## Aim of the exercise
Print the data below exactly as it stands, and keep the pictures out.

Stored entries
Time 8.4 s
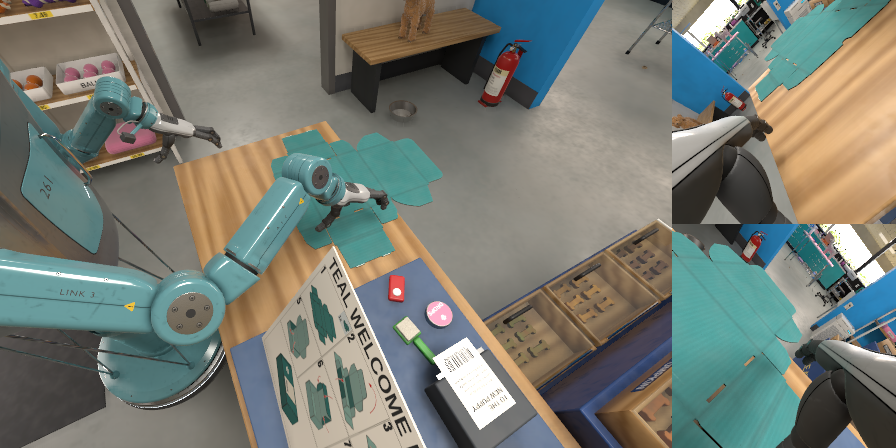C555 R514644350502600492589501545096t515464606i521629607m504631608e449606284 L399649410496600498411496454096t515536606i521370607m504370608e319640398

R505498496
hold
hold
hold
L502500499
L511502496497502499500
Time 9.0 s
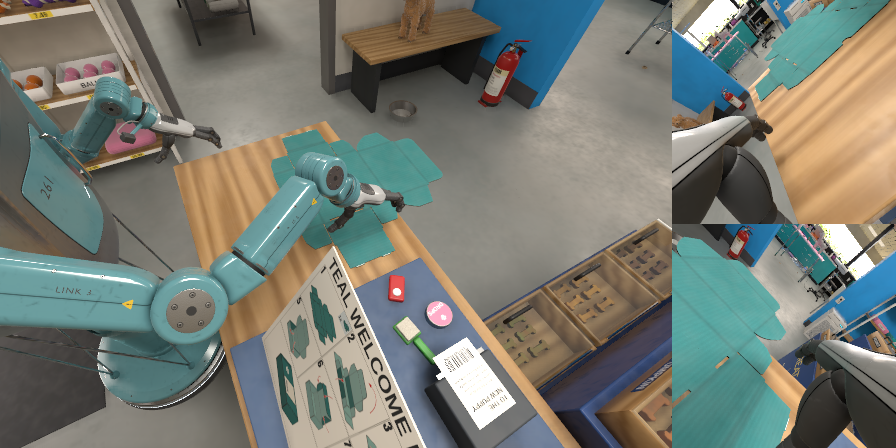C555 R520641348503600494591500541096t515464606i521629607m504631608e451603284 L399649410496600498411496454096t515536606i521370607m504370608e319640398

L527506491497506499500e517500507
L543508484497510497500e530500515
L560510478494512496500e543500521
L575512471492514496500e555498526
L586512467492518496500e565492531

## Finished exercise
Time 8.4 s
C555 R514644350502600492589501545096t515464606i521629607m504631608e449606284 L399649410496600498411496454096t515536606i521370607m504370608e319640398

R505498496
hold
hold
hold
L502500499
L511502496497502499500
Time 9.0 s
C555 R520641348503600494591500541096t515464606i521629607m504631608e451603284 L399649410496600498411496454096t515536606i521370607m504370608e319640398

L527506491497506499500e517500507
L543508484497510497500e530500515
L560510478494512496500e543500521
L575512471492514496500e555498526
L586512467492518496500e565492531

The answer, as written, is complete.